Net income for the quarter decreased 23.9%, to $41.7 million from $54.9 million a year ago, while diluted earnings per share decreased 23.3% to $0.33 from $0.43.
"RPM's second-quarter operating results indicate the impact of the worldwide recession, particularly on our consumer products segment. Our industrial segment, which has been experiencing robust growth for the past several years, also felt the impact of recession as sales continued to grow, albeit at a slower pace," said Frank C. Sullivan, chairman and CEO.
Consolidated earnings before interest and taxes (EBIT) were $77.7 million, a 16.4% decline from the $93 million reported a year ago.
Sales in the company's industrial segment grew 3.3% to $625.6 million from $605.8 million in the year-ago second quarter. Organic sales declined 2.9%, including 4.3% in net foreign exchange losses as a result of the dollar strengthening against most other worldwide currencies. Growth from acquisitions was 6.2%. Industrial segment EBIT for the second quarter decreased four percent to $71 million, compared to EBIT of $74 million a year ago.
"Industrial segment sales growth slowed across most of our businesses," said Sullivan. "Sales growth remained brisk in our protective coatings, fiberglass reinforced plastics and international polymer flooring product lines. However, previously high growth lines, such as North American polymer flooring, began feeling the impact of the overall economic decline in the second quarter, while formerly strong international markets reflected the migration of the U.S. recession to Europe and our other overseas markets."
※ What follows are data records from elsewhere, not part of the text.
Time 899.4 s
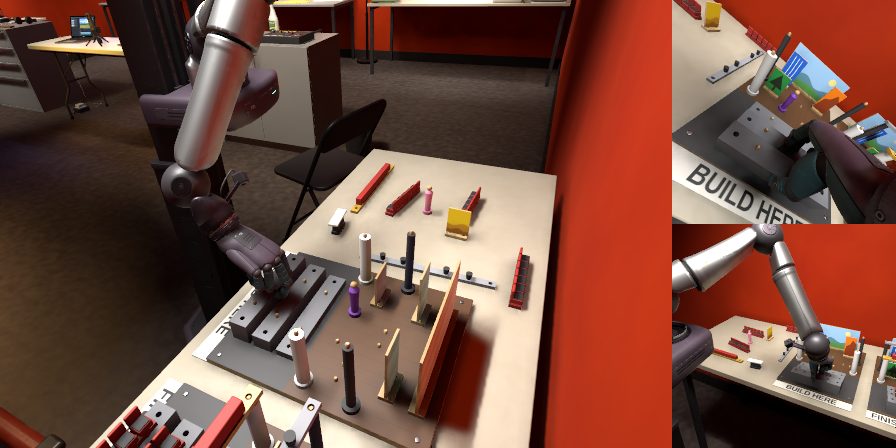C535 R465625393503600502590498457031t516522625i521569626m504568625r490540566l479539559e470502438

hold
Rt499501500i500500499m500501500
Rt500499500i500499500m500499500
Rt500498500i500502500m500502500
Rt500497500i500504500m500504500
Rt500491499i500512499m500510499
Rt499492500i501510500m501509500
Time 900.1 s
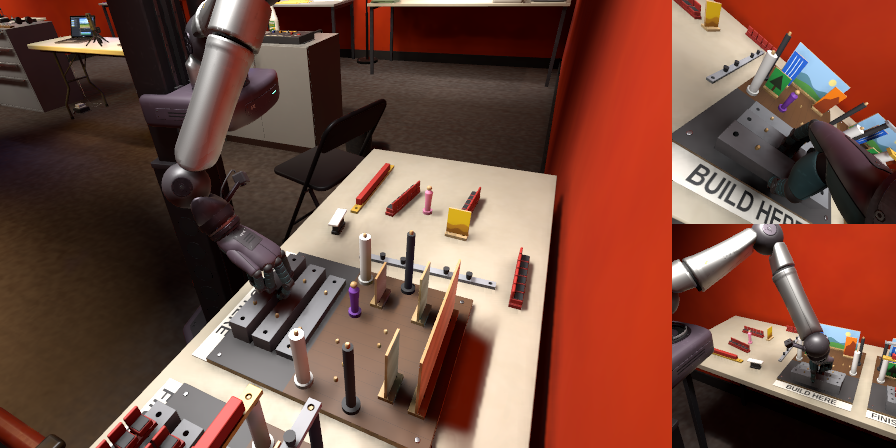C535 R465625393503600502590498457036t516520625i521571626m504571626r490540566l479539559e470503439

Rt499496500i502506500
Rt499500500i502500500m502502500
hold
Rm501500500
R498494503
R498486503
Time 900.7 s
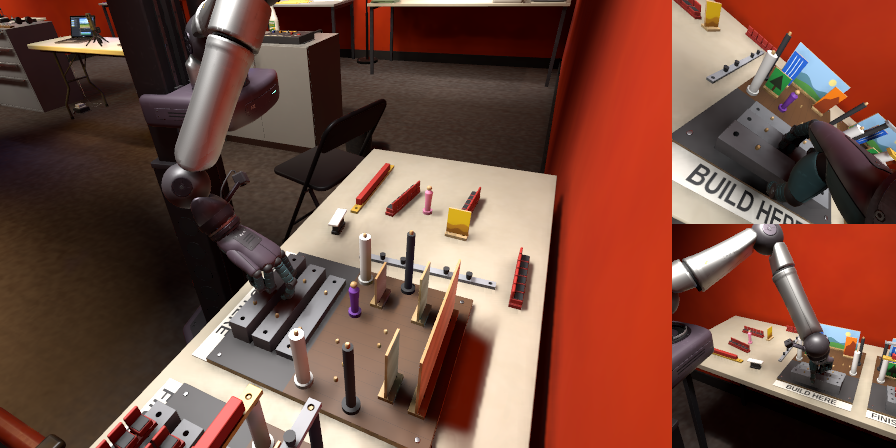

Sales by RPM's consumer segment fell 11.8% to $264.4 million from $299.9 million a year ago. Of the decline in sales, eight percent was organic, including 2.7% in net foreign exchange losses, while acquisitions less divestitures accounted for 3.8% of the decline, largely representing the sale of the company's Bondo subsidiary in the fiscal 2008 second quarter. Consumer segment EBIT declined 48.5% to $15.9 million from $30.8 million in the fiscal 2008 second quarter.
"Our consumer businesses continue to face a difficult retail climate, largely attributable to the lingering effects of the weak domestic housing market that has impacted many of our large retail accounts," Sullivan said. "New, high value products introduced by both our Rust-Oleum and DAP subsidiaries over the summer months have experienced good market acceptance and are performing consistent with our expectations. Our other consumer product lines are maintaining market share in this difficult retail environment.
"We are likely to experience a loss in our fiscal third quarter, which will end February 28, 2009, due to a combination of factors," Sullivan continued. "The third quarter is RPM's seasonally low period, and our performance will be further impacted by continuing revenue declines, along with employee severance costs resulting from adjustments in certain RPM businesses to address the deteriorating business environment.
"As we announced during the second quarter, it is likely that our current fiscal year results will be below those of fiscal 2008, given the significant deterioration of economic conditions worldwide. Also as previously announced, we are discontinuing guidance for the current fiscal year until such time as we see more predictability in overall economic conditions," Sullivan concluded.